A panicking test stops at the first failure, throws away everything it knew about why it failed, and gives you a backtrace through the test harness instead of a description of what went wrong. A Result-returning test keeps the failure as a value: it carries the expression that failed, the values involved, the source location, and any context you attached on the way down.

#![allow(unused)]
fn main() {
use test_better::prelude::*;

#[test]
fn the_answer_is_right() -> TestResult {
    let answer = compute_answer();
    check!(answer).satisfies(eq(42))?;
    Ok(())
}
}

When that assertion fails, the message names the expression (answer), not just its value, and the comparison it expected. There is no .unwrap(), no assert_eq!, and no panic: the ? turns the failure into an early return that the test harness reports.

What you get

  • check! and matchers. check!(value).satisfies(matcher) is the single assertion form. Matchers (eq, lt, contains, some, …) compose with combinators (not, all_of, any_of) and you can write your own.
  • ?-friendly conversions. or_fail replaces .unwrap(); context annotates a failure with where you were in the test when it happened.
  • Rich failure output. Failures render the expression, the expected and actual values, a diff for multi-line text, the source location, and the context chain.
  • One surface across test kinds. Async assertions, property tests, snapshot tests, and fixture-driven tests all return the same TestResult and compose with the same ?.

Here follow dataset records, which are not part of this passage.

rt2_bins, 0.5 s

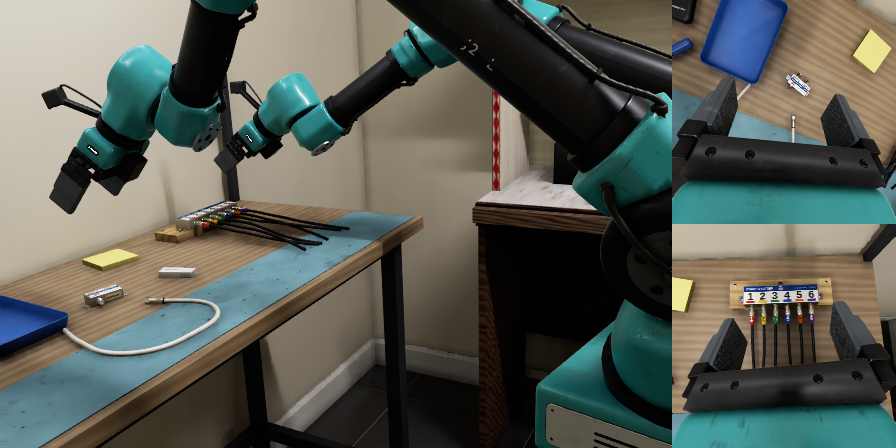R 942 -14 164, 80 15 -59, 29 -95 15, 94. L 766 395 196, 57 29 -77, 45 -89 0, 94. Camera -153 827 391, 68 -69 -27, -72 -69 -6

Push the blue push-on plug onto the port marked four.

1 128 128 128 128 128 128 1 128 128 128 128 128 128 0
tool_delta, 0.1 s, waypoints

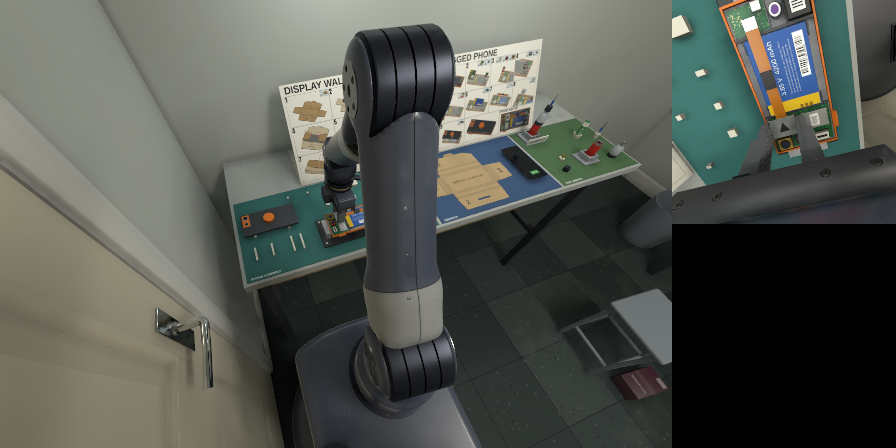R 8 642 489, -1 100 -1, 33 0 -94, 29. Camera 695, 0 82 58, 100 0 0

How this book is organized

Getting Started gets a test file compiling. Migrating from assert! is the translation table if you have an existing suite. The remaining chapters each take one area in depth: writing your own matchers, async, property testing, snapshots, and fixtures. Recipes collects shorter answers to common questions.

The full API reference is the rustdoc; this book is the prose companion to it.